A Operação Cinturão de Fogo começou originalmente em fevereiro de 2024, na fronteira com o México, quando grupos criminosos, incluindo os cartéis de Sinaloa e Jalisco Nova Geração, estimularam a violência, como parte de sua guerra territorial, informou France24.
Zona de destacamento

O relatório Mitigando a violência nos centros de narcotráfico da América Latina, publicado pela ONG International Crisis Group (ICG), enfatiza que os grupos criminosos estão evoluindo, atomizando-se e diversificando-se em redes descentralizadas, que subcontratam cada etapa do tráfico de drogas.

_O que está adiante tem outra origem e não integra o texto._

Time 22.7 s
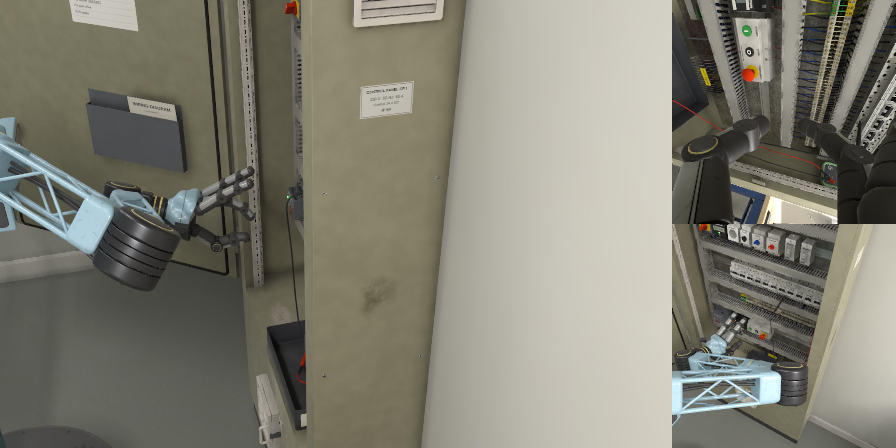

Em vez de estruturas hierárquicas que são fáceis de desmantelar, o narcotráfico agora opera com financiadores de alto nível, que contratam traficantes internacionais para coordenar suas atividades, enquanto esses traficantes se associam a grupos locais, para garantir o fluxo de drogas. Dessa forma, eles se expandem para outros crimes, como a extorsão, para consolidar seu controle sobre as economias ilícitas, indica o relatório.

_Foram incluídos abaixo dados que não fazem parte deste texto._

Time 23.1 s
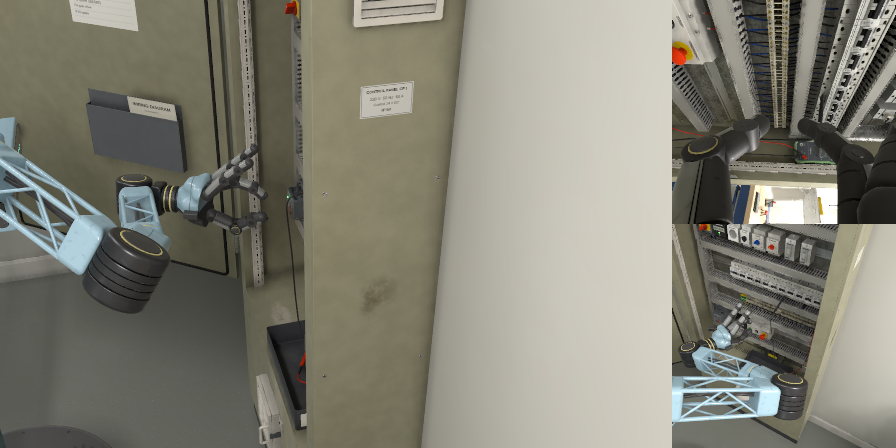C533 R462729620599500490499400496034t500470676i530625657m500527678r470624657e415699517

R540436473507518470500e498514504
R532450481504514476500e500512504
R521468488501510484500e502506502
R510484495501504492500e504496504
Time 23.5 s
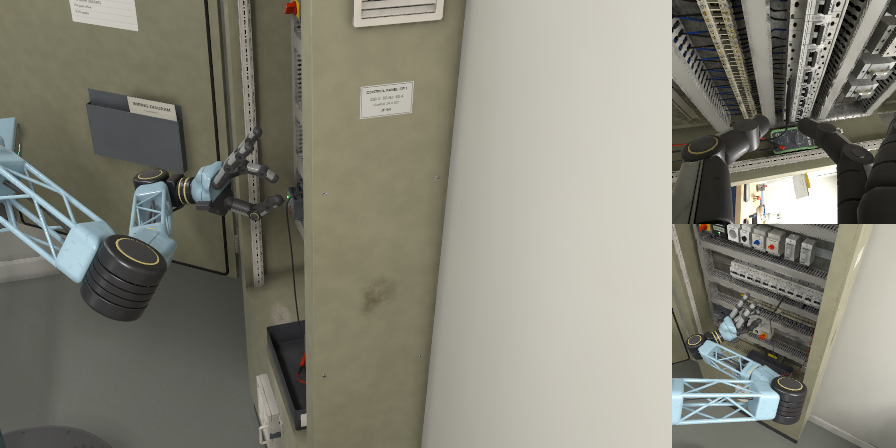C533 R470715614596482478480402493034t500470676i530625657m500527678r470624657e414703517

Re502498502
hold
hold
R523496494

“Hoje temos um ecossistema de crime organizado na região que é mais resiliente do que nunca e, devido à sua fragmentação, é muito difícil de controlar”, explicou à Diálogo Elizabeth Dickinson, analista sênior do ICG. “Há cada vez mais grupos envolvidos em elos menores da cadeia de produção e fornecimento. Isso realmente complica os esforços para combater as drogas.”
Em seu relatório Estratégia Internacional de Fiscalização de Narcóticos 2025, o Departamento de Estado dos EUA destaca os avanços da Guatemala, incluindo o fato de ter triplicado suas apreensões de drogas em 2024, em comparação com os números de 2023. Por sua vez, o Ministério do Interior da Guatemala afirmou que o apoio dos EUA foi fundamental para combater o narcotráfico e ressaltou outras ações conjuntas na luta contra o crime transnacional na região, como a criação do Grupo Interinstitucional para o Controle e Inspeção de Precursores e Substâncias Químicas e o primeiro Diálogo de Alto Nível sobre Segurança, como um passo crucial em direção a uma estratégia compartilhada para combater as ameaças transnacionais à segurança.
A Guatemala tem sido um líder estratégico no apoio a esforços mais amplos de segurança regional. Em janeiro, enviou 150 soldados para apoiar a Missão de Estabilização do Haiti. “A segurança nacional é constantemente ameaçada por conflitos, terrorismo, crime cibernético e crime organizado, entre outros. Isso põe em risco a estabilidade da Guatemala, afetando sua economia e minando a segurança de seus cidadãos”, disse o Gen Bda Orozco. “Por essa razão, o governo adota medidas eficazes para prevenir e mitigar esses riscos, fortalecendo as capacidades das diferentes instituições, nesse caso de defesa, cooperando em nível internacional. Somente por meio da colaboração e da solidariedade entre os países será possível garantir a segurança e o bem-estar de todos.”